February 10, 2012 06:07 pm | Updated November 13, 2021 09:49 am IST

CROCODILE ALLEY A leafy haven for many creatures PHOTO: JANAKI LENIN

CROCODILE ALLEY A leafy haven for many creatures PHOTO: JANAKI LENIN

We walk down the main path of the Madras Crocodile Bank as we've done countless times before. But this time I ask Rom to narrate how the place took shape. “The process took 10 years at least,” Rom says.

In the early 1970s, crocs had a hard time worldwide. Rom did the first croc surveys in India and found the three Indian species struggling to survive. It was the usual gripe of habitat loss and poaching. Tony Pooley in Zimbabwe and Ted Joanen in the U.S. were breeding Nile crocs and alligators respectively and re-stocking wild populations. Rom felt he could do the same for the mugger, the gharial and salt water crocs in India. That was why the Croc Bank was set up.

Rom and his then-wife, Zai, invested their wedding gift of Rs. 14,000 in the new venture. Rom went farther and farther down the road to Mahabalipuram until he found land within his budget. Since it was sandy, he would just need to scoop out a hole to hit the water table and create a pool. Tourism was still a nascent industry, but Rom could see the potential. This was crucial as a long-term strategy as in later years, the gate collection was to fund many conservation projects in the wild.

Land was available in strips, just 10 to 20 feet wide, but about 1,000 feet long. Twenty different negotiations later, Rom had a 10-acre spread from the road to the beach. Each deal was sealed by the seller and the purchaser downing a litre of fermented palm toddy. Rom remembers staggering home by early afternoon.

We come to the large enclosure with thick granite walls, now called Enclosure Eight. It housed the first stock of 14 mugger crocs. Within a year, these animals produced close to hundred offspring. Rom didn't know then that crocs were scaly rabbits.

In those days, only a few spindly casuarinas trees grew on the land. Ignoring the accepted wisdom that only coconut trees and casuarinas would grow on the sandy beach, they sourced hundreds of broad-leaved native species such as pongamia and albizzia from Forest Department nurseries and Auroville. The staff's only accommodation was thatched huts.

Croc Bank was opened to the public in 1976, the first tourist facility on, what was later to become, the East Coast Road.
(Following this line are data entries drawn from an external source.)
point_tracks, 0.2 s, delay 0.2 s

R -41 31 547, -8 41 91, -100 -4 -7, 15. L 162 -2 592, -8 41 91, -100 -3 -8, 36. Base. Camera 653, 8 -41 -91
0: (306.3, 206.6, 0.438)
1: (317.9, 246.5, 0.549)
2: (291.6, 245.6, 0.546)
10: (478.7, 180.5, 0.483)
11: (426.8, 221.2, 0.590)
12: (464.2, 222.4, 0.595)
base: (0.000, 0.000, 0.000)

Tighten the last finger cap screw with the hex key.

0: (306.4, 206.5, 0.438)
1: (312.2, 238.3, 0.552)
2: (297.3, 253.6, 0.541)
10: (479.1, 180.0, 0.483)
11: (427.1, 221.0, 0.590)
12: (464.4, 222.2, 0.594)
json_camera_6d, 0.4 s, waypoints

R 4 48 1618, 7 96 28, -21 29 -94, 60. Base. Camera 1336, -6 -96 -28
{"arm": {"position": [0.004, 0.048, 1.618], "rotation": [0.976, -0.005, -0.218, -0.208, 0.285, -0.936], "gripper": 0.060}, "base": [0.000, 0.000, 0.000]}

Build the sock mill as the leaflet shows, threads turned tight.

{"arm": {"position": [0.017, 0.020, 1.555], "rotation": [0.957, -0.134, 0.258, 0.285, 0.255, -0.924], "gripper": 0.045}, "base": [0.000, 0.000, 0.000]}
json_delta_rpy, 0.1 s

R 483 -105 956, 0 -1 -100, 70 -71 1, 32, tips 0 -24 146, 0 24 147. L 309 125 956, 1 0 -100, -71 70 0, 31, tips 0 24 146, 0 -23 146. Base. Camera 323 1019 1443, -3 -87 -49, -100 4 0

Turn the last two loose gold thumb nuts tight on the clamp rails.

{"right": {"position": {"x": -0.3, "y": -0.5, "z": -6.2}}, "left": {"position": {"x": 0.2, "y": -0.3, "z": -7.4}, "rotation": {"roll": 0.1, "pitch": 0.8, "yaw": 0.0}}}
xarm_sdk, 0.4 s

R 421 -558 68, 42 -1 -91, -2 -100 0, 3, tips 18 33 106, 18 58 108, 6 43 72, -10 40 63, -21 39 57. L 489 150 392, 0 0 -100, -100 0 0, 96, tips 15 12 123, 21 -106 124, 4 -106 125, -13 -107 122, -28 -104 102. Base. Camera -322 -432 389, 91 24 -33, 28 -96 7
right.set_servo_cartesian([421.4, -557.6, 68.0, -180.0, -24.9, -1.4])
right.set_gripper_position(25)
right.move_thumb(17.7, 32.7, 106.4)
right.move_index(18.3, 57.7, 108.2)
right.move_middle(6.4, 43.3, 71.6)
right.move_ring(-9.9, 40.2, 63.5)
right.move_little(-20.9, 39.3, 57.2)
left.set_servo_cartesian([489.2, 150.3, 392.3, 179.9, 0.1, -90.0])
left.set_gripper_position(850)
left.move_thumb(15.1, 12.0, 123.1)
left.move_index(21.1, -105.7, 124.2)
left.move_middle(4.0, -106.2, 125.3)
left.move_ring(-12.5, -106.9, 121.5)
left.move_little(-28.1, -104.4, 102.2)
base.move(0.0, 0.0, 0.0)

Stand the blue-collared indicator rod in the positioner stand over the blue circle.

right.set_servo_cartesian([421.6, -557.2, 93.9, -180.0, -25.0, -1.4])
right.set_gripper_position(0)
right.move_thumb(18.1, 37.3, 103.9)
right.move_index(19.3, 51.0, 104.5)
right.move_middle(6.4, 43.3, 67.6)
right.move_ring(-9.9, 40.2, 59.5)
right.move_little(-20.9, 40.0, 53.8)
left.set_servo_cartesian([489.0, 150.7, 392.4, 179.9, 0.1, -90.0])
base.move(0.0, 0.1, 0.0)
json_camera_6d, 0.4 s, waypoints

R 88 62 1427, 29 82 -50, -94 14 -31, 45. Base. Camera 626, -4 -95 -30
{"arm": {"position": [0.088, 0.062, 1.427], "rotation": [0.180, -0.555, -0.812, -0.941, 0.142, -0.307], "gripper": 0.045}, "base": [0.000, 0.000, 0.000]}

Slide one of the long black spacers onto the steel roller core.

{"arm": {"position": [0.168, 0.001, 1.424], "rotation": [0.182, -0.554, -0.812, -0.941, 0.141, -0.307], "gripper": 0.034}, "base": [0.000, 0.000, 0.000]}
Jimmy Yacob, a landscape architect from Johor, Malaysia, planned the central pathway with enclosures flanking the sides. Since the land sloped from the road to the beach, he levelled it into terraces.

Although Rom liked the solid walls of Enclosure Eight, money was short and more enclosures were needed for the gharial, salt water crocs and the baby croc nurseries. Brick walls were cheaper. But he didn't have money to make them the regular nine inches thick, so he made single-brick walls supported by concrete pillars every five to six feet.
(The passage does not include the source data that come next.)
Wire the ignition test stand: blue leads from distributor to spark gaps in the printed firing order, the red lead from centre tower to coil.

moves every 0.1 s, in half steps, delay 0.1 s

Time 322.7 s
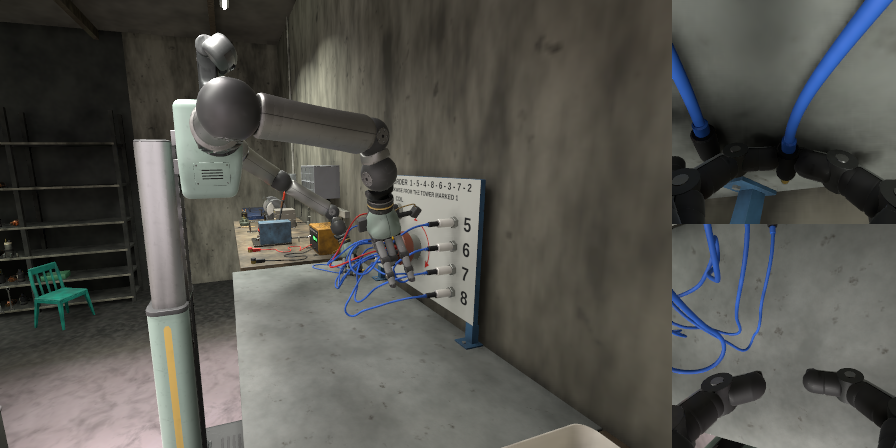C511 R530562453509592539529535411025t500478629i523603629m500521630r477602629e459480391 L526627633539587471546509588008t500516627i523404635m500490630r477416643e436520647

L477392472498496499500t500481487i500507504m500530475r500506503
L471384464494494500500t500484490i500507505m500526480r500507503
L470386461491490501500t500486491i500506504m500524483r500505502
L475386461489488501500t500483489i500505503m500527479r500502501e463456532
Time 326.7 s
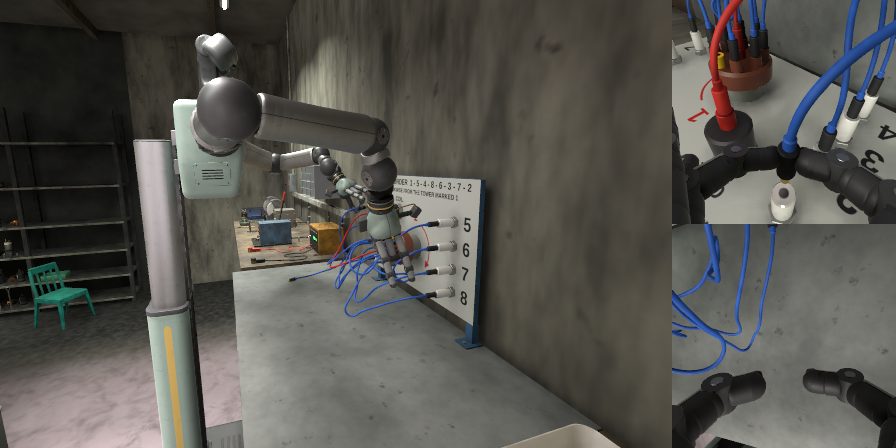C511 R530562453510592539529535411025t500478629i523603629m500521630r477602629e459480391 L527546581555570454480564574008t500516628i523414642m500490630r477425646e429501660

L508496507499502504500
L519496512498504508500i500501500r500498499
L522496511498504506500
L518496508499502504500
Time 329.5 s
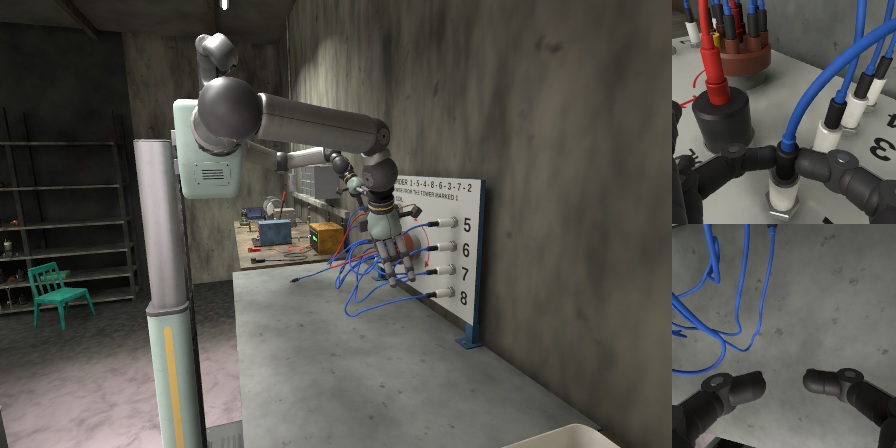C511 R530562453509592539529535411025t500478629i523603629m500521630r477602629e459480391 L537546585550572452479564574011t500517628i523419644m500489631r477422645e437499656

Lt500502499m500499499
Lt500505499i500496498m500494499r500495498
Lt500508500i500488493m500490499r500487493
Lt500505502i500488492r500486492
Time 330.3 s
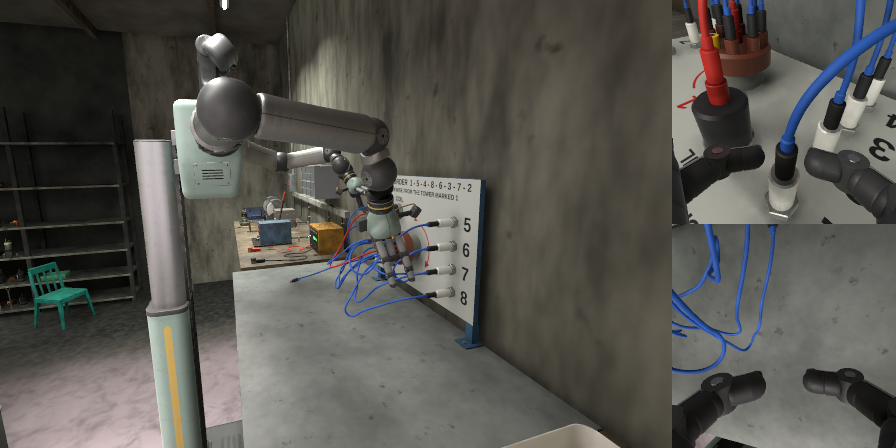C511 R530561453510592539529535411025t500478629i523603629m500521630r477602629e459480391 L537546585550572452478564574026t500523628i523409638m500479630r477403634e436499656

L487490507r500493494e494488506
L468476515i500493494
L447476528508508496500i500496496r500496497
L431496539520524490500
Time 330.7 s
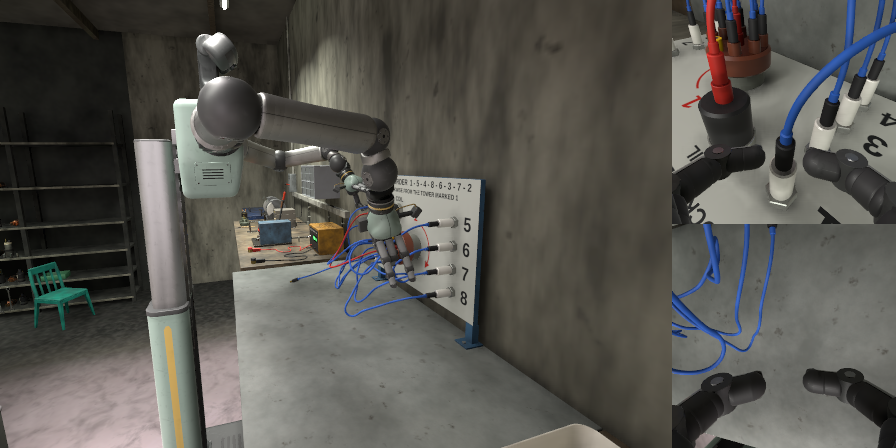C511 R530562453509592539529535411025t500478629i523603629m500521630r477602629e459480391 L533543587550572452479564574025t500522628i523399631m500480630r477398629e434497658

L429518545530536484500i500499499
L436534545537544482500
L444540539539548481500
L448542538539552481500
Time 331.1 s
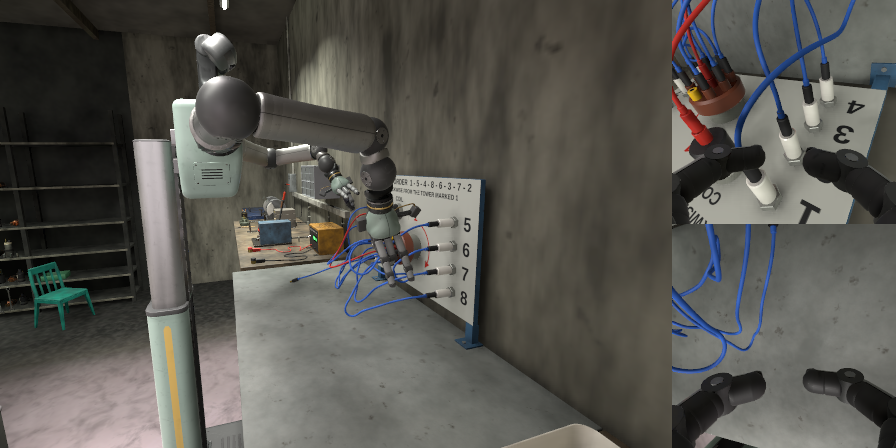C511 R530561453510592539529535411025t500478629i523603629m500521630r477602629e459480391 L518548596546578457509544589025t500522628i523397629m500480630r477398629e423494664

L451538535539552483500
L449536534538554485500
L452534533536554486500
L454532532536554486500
We reach the end where the gharial enclosure is located. Since it is a riverine species, Rom says he created a pool that resembles a river bend. The excavated sand forms the Gharial Mound behind the enclosure. In the early 1990s, when I began living there, the hillock was a quiet place to laze under the trees, and read a book. If it was dull, I would roll over and watch tourists. On some warm afternoons, I'd fall asleep to the mournful creaking of the windmill nearby.

The windmill was meant to pump up water from the gharial enclosure to feed a waterfall at one end of the pool. But the windmill was badly designed and needed more headwind than blew off the sea. The waterfall remained a dream, and the windmill was consigned to the scrap heap.

Over the last 35 years, the trees have grown, while the collection has more than 2,000 crocs of 18 species, and, 19 species of snakes, lizards and turtles later. The Croc Bank is India's largest reptile park.